26 aprile 2011

25 APRILE: PERCHÉ PERDONARE?


L’ANPI milanese, che credo la vera organizzatrice delle manifestazioni milanesi del 25 aprile, non poteva fare a me cosa più gradita nell’escludere i discorsi dei rappre-sentanti dei partiti o delle forze politiche in quest’occasione: in maniera diversa erano andate le cose in passato. Per una volta, contravvengo a una regola che da qualche tempo mi sono dato – escludere sempre i toni autobiografici – e me ne scuso con i lettori.

Dal 1945, finita la guerra, che mi lasciò orfano di un padre medaglia d’oro della Resistenza, ho partecipato a tutte le celebrazio-ni del 25 aprile e, raggiunta l’età della ragione ho capito sempre di più il senso dei discorsi che ascoltavo in quelle manifestazioni. Crescendo mi sono domandato perché, sempre di più col passare degli anni, molti oratori parlassero di riconciliare il Paese e “perdonare”. Mi domandavo, e mi domando ancora, perdonare chi e perché?

Premetto che sono cattolico di battesimo ma assai poco di dottrina e forse le domande che mi pongo, a chi cattolico lo è davvero, appariranno ingenue, certo a un laico no. Per me, perché laico, il perdono esiste poco ma quello che invece esiste profondamente è il desiderio di pace e dunque la totale mancanza di spirito vendicativo. Dunque, nei confronti di chi ha ucciso, torturato, incarcerato ingiustamente non chiedo vendetta ma solo giustizia per le vittime e, dove e quando è possibile, risarcimento anche morale. Dai molti palchi di queste celebrazioni ho sentito invece spesso, troppo spesso, parlare di perdono come condizione di “pacificazione” del Paese.

Dunque come prima cosa, oggi mi domando se possa esistere il perdono nei confronti di persone per la stragrande maggioranza morte, come lo sono ormai quasi tutte le loro vittime.
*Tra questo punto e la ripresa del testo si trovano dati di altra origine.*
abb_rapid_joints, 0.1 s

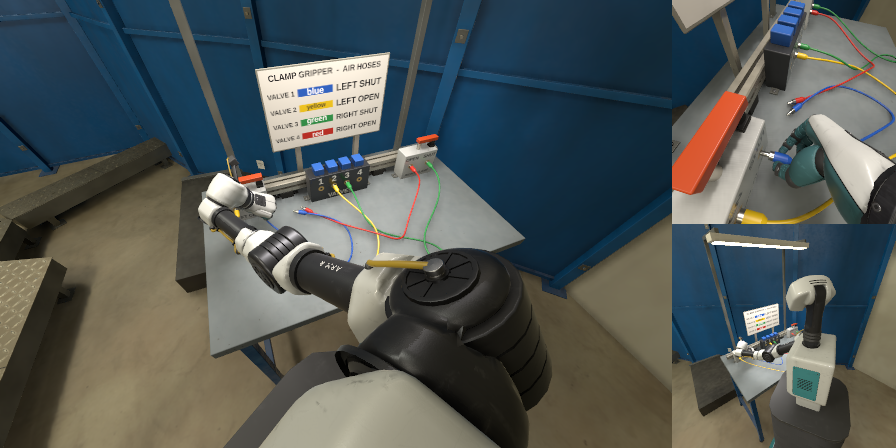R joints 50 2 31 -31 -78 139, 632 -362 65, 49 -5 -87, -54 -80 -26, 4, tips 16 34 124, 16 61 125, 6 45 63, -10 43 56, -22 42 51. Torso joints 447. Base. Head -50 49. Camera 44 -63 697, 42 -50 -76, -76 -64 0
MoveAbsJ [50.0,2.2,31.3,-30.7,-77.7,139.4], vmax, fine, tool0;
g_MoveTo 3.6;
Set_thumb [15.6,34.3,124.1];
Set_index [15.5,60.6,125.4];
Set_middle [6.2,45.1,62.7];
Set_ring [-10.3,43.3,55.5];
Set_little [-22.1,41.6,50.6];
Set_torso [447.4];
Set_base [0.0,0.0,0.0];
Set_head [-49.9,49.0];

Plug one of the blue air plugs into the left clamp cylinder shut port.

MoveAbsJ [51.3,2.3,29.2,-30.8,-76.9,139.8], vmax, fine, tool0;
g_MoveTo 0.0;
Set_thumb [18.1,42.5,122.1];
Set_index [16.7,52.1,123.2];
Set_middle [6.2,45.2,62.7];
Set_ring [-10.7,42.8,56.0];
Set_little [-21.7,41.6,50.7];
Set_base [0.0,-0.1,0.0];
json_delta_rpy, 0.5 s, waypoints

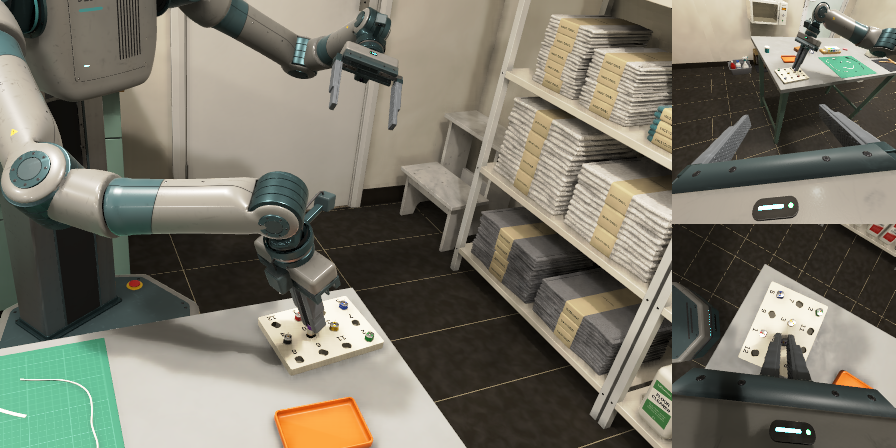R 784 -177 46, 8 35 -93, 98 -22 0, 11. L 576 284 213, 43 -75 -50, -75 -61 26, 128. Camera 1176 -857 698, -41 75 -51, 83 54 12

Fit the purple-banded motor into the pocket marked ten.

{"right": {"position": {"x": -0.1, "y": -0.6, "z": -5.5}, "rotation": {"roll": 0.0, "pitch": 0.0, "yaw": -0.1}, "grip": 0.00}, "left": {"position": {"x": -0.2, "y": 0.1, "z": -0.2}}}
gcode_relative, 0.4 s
Il perdono, come la vendetta sono spiriti che albergano sostanzialmente nel cuore dei vivi, speriamo una minoranza, che talvolta li tramandano ai loro eredi e, così com’è fatto l’uomo, odio e vendetta sono eredità che valicano le generazioni e che, anche se vi potesse essere, non sono attenuati da alcun “perdono”. Odio e vendetta, dicono gli storici, raramente oltrepassano le tre generazioni a meno che non siano odii secolari ma perché siano secolari debbono essere rinfocolati.
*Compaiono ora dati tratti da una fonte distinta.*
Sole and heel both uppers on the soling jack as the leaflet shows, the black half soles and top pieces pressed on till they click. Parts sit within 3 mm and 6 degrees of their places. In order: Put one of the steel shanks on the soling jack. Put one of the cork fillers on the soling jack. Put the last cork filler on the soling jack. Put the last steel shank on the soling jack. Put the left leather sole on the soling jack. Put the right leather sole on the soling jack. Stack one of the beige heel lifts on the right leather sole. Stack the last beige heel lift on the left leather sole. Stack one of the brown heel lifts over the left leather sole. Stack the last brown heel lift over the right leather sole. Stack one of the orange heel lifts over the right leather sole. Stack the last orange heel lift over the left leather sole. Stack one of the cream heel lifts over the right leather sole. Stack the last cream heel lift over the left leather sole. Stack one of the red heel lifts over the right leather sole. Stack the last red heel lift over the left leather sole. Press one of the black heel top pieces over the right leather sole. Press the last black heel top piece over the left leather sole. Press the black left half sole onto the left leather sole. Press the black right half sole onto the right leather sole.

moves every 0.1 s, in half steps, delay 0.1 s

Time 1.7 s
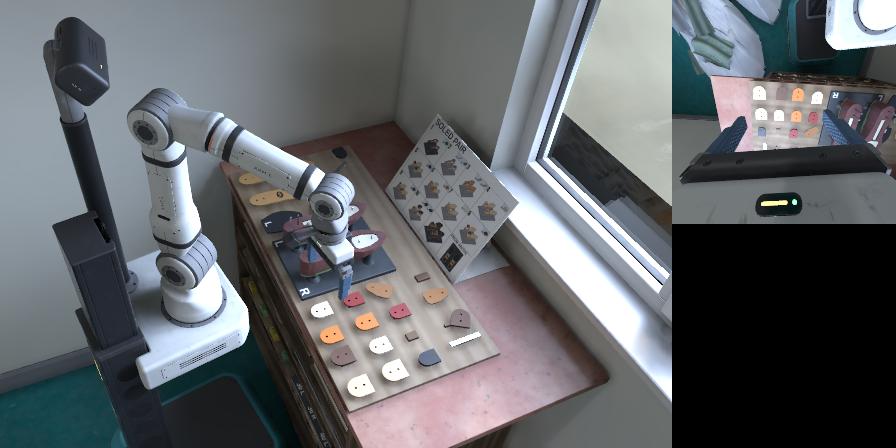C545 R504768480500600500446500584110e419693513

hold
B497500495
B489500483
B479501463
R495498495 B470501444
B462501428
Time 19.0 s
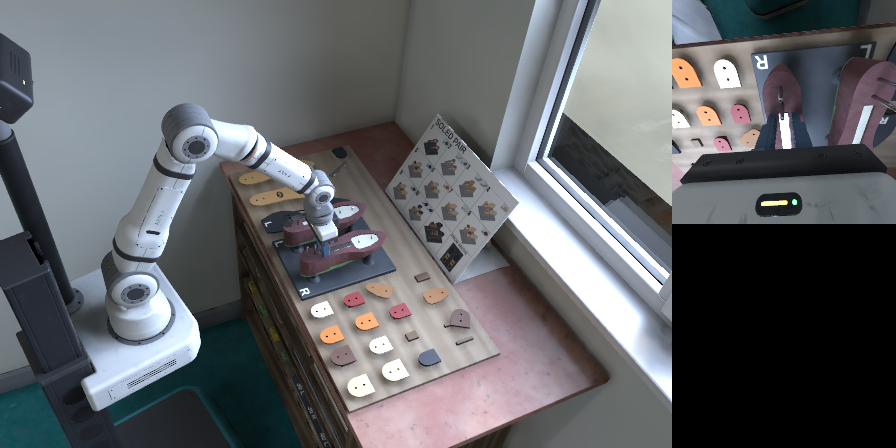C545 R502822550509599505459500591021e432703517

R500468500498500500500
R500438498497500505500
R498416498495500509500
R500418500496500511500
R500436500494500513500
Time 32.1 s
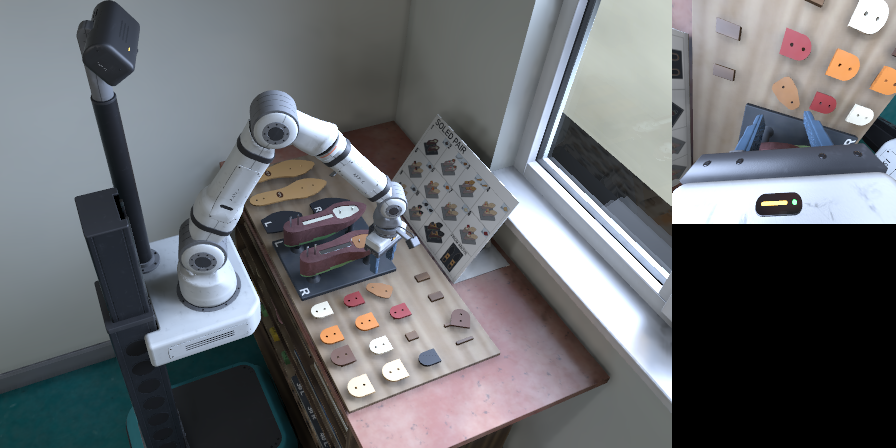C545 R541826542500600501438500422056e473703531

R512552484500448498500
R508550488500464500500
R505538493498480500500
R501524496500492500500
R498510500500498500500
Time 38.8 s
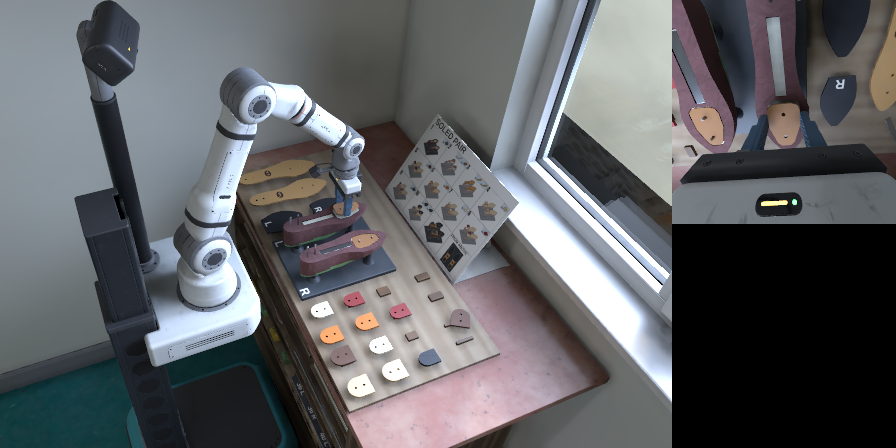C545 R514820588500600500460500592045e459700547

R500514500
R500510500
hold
Torniamo dunque al 25 aprile “festa” della Liberazione. Uomini del centro destra parlano di strumentalizzazione, arte della quale sono maestri, utilizzando tute le paure possibili ma qualcuno torna a parlare di pacificazione e perdono. Perdono mai oggi, se fosse possibile, nemmeno per i morti ma soprattutto se quei morti sono invocati non tanto per spirito di cristiana coscienza, quanto per ottenere una sorta di legittimazione morale alle loro scelleratezze, verso le quali sembra qualcuno voglia riprendere il cammino.

La sinistra non pensi di essere vaccinata contro questi messaggi unanimistici, sono solo trappole: fino a ieri non vi era alcun bisogno di “pacificare” un Paese che nel lento oblio delle atrocità, pacifico stava diventando. Celebrava le sue feste senza pretendere pentimenti clamorosi, se qualcuno voleva sdoganarsi lo facesse pure, meglio se nei fatti e senza clamore.

Poi è arrivato Berlusconi col suo berlusconismo: si è ricominciato a parlare del passato inventando un Paese che non c’è, inventando un anticomunismo da operetta, ma soprattutto “inculcando” negli italiani, ridiventati bambini, la paura di dormire al buio, dove i pensieri si fanno più intensi e le paure più stringenti. E dunque riecco i peggiori fantasmi: il razzismo, la xenofobia, la paura di tutto il diverso. Questo è quello che dobbiamo avere a titolo di “pacificazione”? Per pacificare si chiede di parlare di perdono? Perdonare vuol dire legittimare le idee di qualcuno. No grazie.

La folla di giovani in piazza del Duomo il 25 aprile non si lasci trascinare: il perdono, quel perdono, non è la premessa per la pace. Anzi.